As the GDPR and the Data Protection Act 2018 approach their 5-month anniversary it is crucial that businesses minimise risk by continually monitoring how the ICO implements the legislation and evolving compliance strategies accordingly.
This is the first of a series of articles keeping you up-to-date with the ICO's implementation activities and outlines next steps which in-house counsel should consider taking as a result. This month we take a look at international data flows.
International data flows
Under the GDPR international personal data transfers are restricted unless an "appropriate safeguard" is in place. Appropriate safeguards include:
- Adequacy decisions. Certain countries outside the EEA feature on the European Commission's list of countries that are designated as having adequate data protection frameworks in place to sufficiently protect personal data.
- Model Clauses. The most common alternative to an adequacy decision, businesses transferring personal data overseas may enter into a standard form agreement developed by the European Commission to legitimise the transfer.
- Some countries have in place protocols which may be relied upon to legitimise international transfers, e.g. the EU-US Privacy Shield protocol.
- Binding Corporate Rules. International group structures may agree a common code of conduct approved by the ICO for making intra-group data transfers.
The ICO is currently, in its own words, looking to 'prioritise international engagement on issues related to global privacy risks arising from the application of new technologies', under the 7th of their 8 Technology goals. We have seen various recent developments:
- The ICO reported on the European Data Protection Board plenary meeting in September, which focused heavily on cross-border data protection.

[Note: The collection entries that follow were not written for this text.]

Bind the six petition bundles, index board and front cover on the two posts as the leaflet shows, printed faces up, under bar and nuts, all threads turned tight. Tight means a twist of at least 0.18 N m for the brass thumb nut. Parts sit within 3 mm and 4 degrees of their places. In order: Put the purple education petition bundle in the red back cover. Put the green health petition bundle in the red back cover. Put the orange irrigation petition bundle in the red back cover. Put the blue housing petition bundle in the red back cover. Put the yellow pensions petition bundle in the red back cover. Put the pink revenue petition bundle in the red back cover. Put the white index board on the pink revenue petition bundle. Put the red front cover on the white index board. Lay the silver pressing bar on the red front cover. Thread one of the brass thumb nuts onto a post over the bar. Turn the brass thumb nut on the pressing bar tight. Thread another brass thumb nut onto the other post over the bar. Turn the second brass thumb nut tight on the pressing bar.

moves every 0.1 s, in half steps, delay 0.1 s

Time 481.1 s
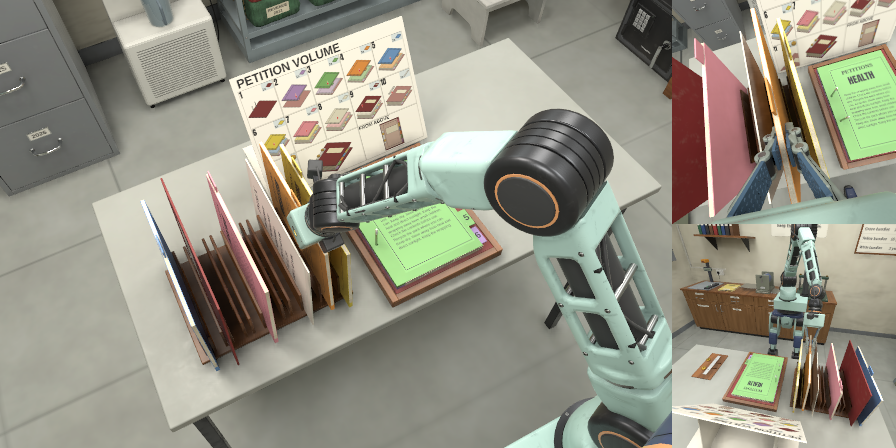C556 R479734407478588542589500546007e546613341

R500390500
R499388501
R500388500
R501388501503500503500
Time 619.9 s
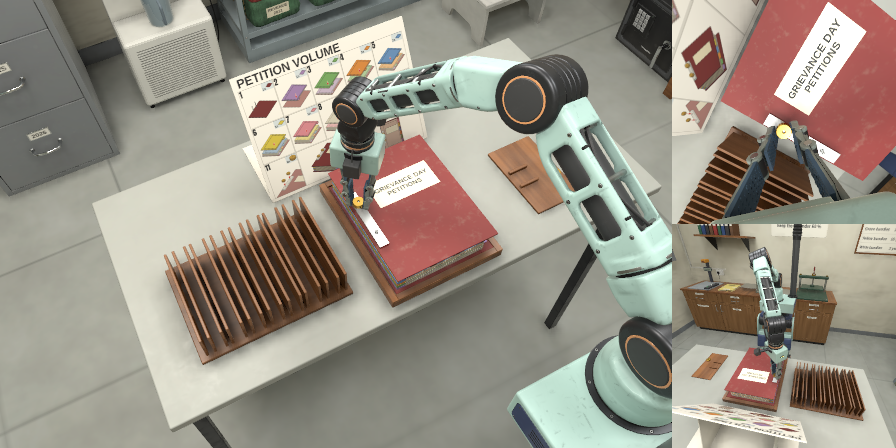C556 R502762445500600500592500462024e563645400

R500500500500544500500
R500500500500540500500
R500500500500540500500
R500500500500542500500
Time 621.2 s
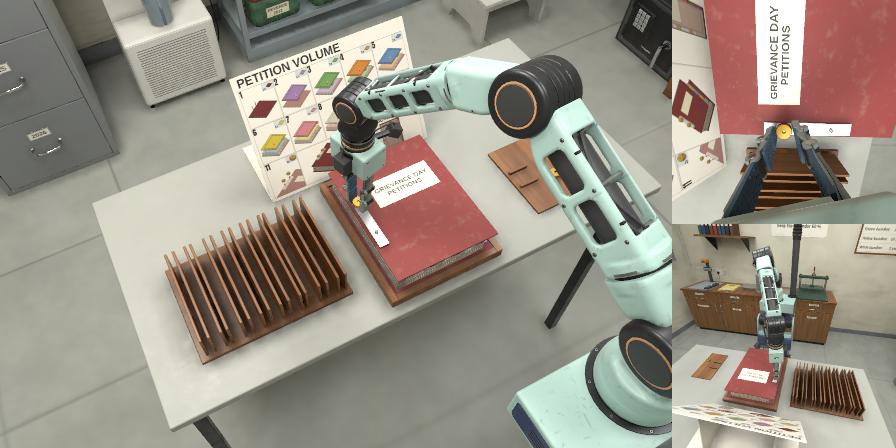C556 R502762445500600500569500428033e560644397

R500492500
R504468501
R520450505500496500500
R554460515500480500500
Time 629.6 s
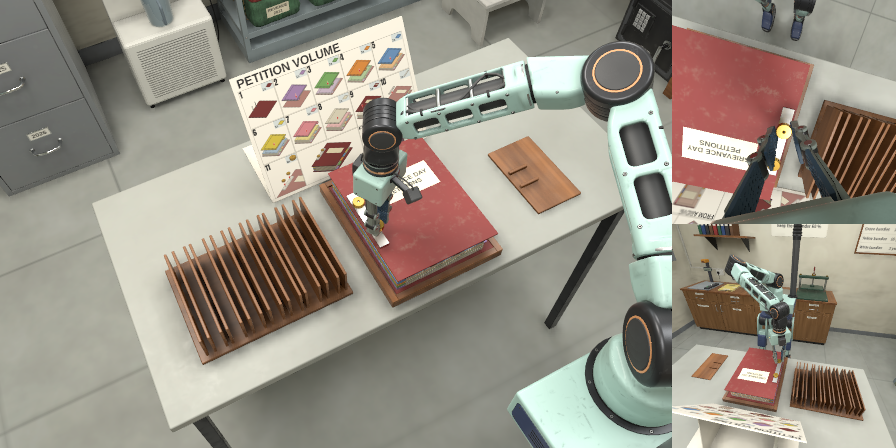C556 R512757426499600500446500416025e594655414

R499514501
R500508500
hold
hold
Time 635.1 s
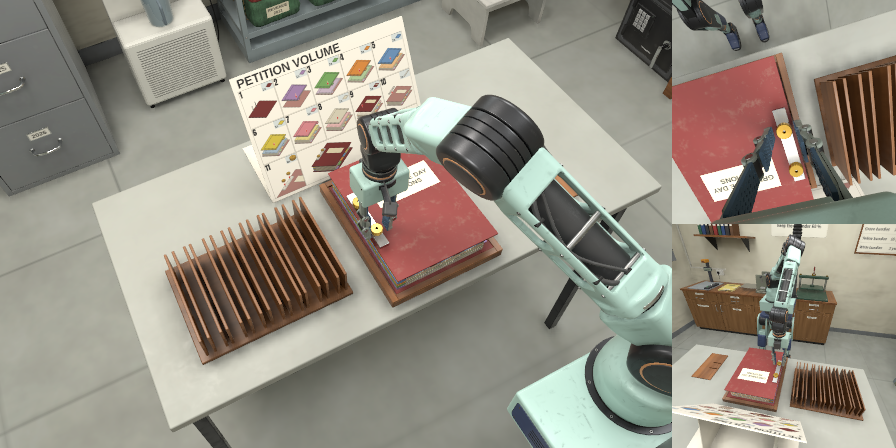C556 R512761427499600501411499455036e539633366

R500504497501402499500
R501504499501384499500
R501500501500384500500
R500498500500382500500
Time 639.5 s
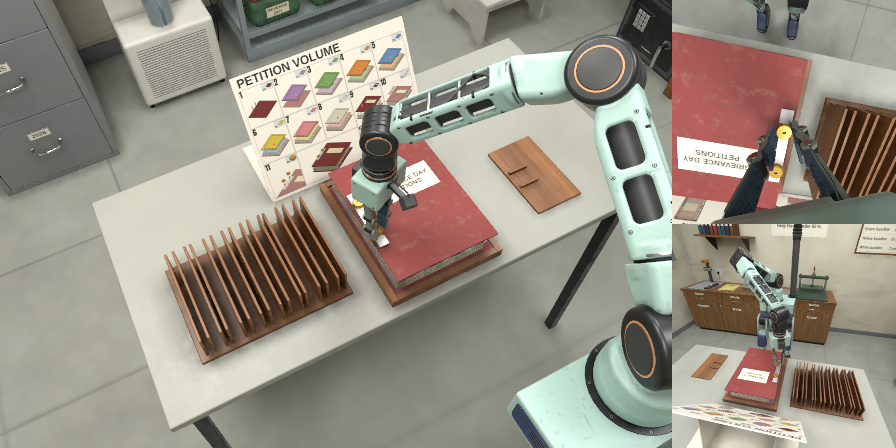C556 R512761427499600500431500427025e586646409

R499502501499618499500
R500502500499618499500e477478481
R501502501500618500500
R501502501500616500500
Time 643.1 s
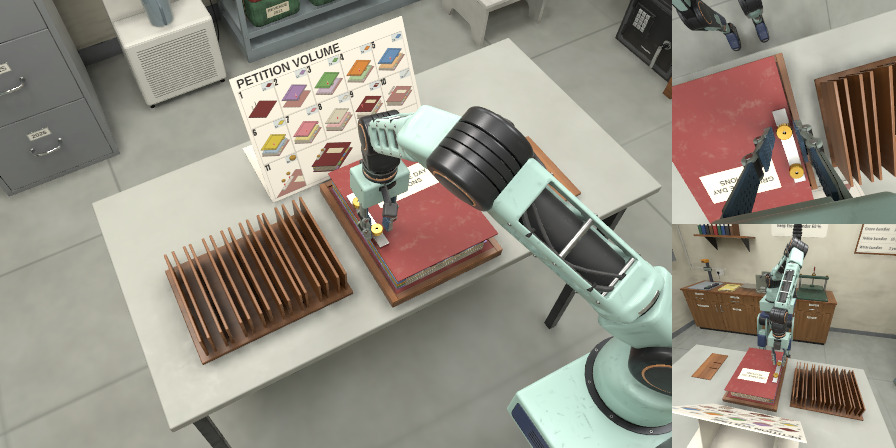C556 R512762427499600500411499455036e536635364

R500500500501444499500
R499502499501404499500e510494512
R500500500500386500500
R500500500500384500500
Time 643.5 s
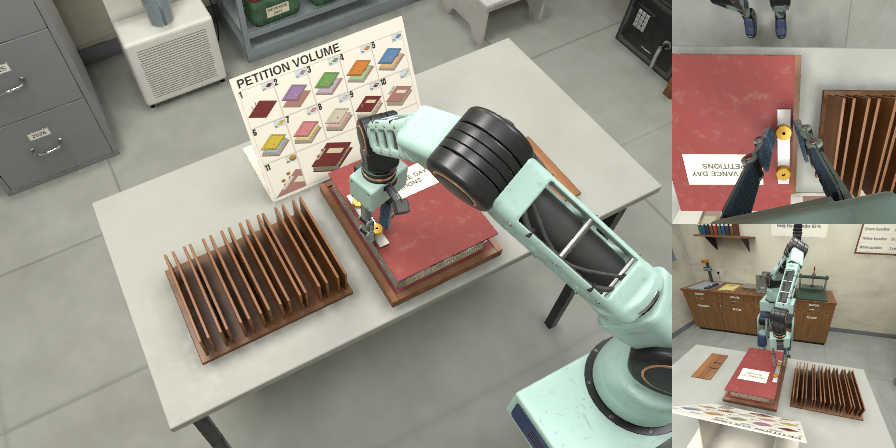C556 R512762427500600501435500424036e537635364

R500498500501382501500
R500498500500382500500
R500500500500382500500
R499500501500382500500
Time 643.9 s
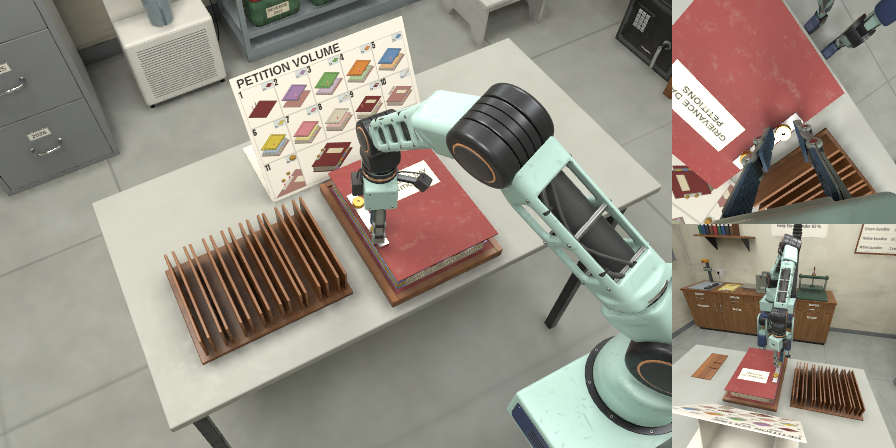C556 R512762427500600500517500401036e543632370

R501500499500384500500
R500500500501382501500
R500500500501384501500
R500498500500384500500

- The ICO's recently published Technology Strategy 2018-2021, which forms part of their wider Information Rights Strategic Plan for 2017-2021, also addressed international data processing.

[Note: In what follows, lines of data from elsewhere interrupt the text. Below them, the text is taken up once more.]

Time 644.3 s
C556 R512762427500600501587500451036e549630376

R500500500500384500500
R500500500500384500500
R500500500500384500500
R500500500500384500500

You can find out more about these reports on the ICO's blog. This activity suggests that the ICO will be taking a closer look at organisations' basis for international transfers.

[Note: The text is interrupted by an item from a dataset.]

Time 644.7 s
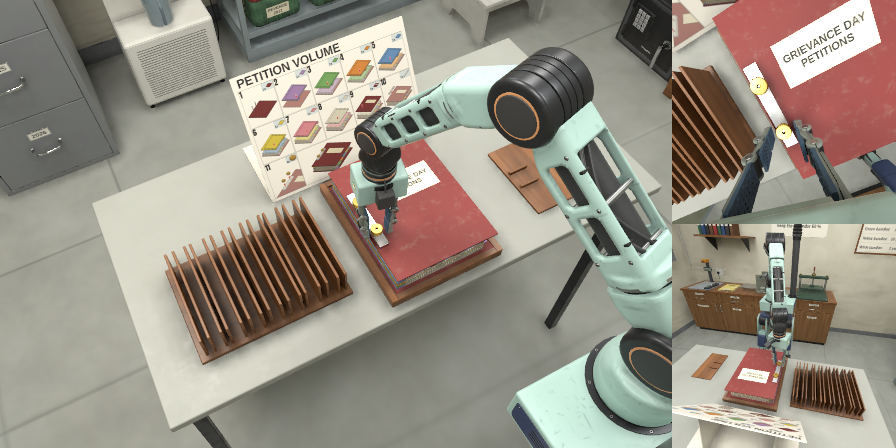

- The ICO has just published some new guidance. Ensure that you are up-to-date with the ICO's views on compliance.
- Review international data processing arrangements for GDPR compliance e.g. any international outsourcing, cloud hosting or subcontracting agreements and any intra-company agreements within an international group structure.
- Determine which of the appropriate safeguards listed above are in place to legitimise the international transfer and consider whether these safeguards come up to the standard identified in the ICO's guidance.
- Maintain records of the international data flows and the compliance strategies in place.